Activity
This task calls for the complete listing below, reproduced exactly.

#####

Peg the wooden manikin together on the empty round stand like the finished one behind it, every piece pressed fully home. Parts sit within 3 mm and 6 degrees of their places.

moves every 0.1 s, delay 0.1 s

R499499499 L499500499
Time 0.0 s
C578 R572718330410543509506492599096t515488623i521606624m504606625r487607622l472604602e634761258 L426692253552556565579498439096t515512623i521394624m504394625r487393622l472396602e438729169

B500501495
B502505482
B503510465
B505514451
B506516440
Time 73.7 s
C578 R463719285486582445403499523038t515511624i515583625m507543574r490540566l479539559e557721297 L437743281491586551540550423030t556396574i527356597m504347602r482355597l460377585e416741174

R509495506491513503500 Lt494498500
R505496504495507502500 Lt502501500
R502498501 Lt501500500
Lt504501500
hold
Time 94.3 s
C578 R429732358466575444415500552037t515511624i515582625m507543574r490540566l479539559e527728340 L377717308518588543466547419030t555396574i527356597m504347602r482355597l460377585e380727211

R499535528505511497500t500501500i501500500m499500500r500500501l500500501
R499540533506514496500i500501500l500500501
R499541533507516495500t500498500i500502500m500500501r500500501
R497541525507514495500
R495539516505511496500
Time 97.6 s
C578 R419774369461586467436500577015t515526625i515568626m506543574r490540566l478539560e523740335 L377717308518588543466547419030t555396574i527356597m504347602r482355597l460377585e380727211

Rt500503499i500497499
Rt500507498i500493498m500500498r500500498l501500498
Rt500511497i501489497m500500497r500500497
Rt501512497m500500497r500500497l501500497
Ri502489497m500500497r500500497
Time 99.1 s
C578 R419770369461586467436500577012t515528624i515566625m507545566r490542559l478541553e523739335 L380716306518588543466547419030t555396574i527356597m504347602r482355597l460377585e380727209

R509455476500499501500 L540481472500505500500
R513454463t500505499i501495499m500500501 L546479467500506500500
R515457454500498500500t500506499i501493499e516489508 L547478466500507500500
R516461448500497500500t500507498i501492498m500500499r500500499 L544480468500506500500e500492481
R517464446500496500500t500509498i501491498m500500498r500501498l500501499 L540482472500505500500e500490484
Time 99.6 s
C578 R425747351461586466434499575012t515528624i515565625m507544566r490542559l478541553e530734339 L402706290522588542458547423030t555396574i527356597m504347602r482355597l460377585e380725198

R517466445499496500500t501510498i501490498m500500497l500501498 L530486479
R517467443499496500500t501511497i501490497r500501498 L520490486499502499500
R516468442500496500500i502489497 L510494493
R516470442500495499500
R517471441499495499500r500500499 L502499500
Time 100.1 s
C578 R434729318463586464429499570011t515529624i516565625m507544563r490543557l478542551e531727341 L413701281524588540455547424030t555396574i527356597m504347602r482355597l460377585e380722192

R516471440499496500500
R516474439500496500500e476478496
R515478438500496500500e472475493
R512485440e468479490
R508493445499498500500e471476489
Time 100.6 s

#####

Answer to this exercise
Peg the wooden manikin together on the empty round stand like the finished one behind it, every piece pressed fully home. Parts sit within 3 mm and 6 degrees of their places.

moves every 0.1 s, delay 0.1 s

R499499499 L499500499
Time 0.0 s
C578 R572718330410543509506492599096t515488623i521606624m504606625r487607622l472604602e634761258 L426692253552556565579498439096t515512623i521394624m504394625r487393622l472396602e438729169

B500501495
B502505482
B503510465
B505514451
B506516440
Time 73.7 s
C578 R463719285486582445403499523038t515511624i515583625m507543574r490540566l479539559e557721297 L437743281491586551540550423030t556396574i527356597m504347602r482355597l460377585e416741174

R509495506491513503500 Lt494498500
R505496504495507502500 Lt502501500
R502498501 Lt501500500
Lt504501500
hold
Time 94.3 s
C578 R429732358466575444415500552037t515511624i515582625m507543574r490540566l479539559e527728340 L377717308518588543466547419030t555396574i527356597m504347602r482355597l460377585e380727211

R499535528505511497500t500501500i501500500m499500500r500500501l500500501
R499540533506514496500i500501500l500500501
R499541533507516495500t500498500i500502500m500500501r500500501
R497541525507514495500
R495539516505511496500
Time 97.6 s
C578 R419774369461586467436500577015t515526625i515568626m506543574r490540566l478539560e523740335 L377717308518588543466547419030t555396574i527356597m504347602r482355597l460377585e380727211

Rt500503499i500497499
Rt500507498i500493498m500500498r500500498l501500498
Rt500511497i501489497m500500497r500500497
Rt501512497m500500497r500500497l501500497
Ri502489497m500500497r500500497
Time 99.1 s
C578 R419770369461586467436500577012t515528624i515566625m507545566r490542559l478541553e523739335 L380716306518588543466547419030t555396574i527356597m504347602r482355597l460377585e380727209

R509455476500499501500 L540481472500505500500
R513454463t500505499i501495499m500500501 L546479467500506500500
R515457454500498500500t500506499i501493499e516489508 L547478466500507500500
R516461448500497500500t500507498i501492498m500500499r500500499 L544480468500506500500e500492481
R517464446500496500500t500509498i501491498m500500498r500501498l500501499 L540482472500505500500e500490484
Time 99.6 s
C578 R425747351461586466434499575012t515528624i515565625m507544566r490542559l478541553e530734339 L402706290522588542458547423030t555396574i527356597m504347602r482355597l460377585e380725198

R517466445499496500500t501510498i501490498m500500497l500501498 L530486479
R517467443499496500500t501511497i501490497r500501498 L520490486499502499500
R516468442500496500500i502489497 L510494493
R516470442500495499500
R517471441499495499500r500500499 L502499500
Time 100.1 s
C578 R434729318463586464429499570011t515529624i516565625m507544563r490543557l478542551e531727341 L413701281524588540455547424030t555396574i527356597m504347602r482355597l460377585e380722192

R516471440499496500500
R516474439500496500500e476478496
R515478438500496500500e472475493
R512485440e468479490
R508493445499498500500e471476489
Time 100.6 s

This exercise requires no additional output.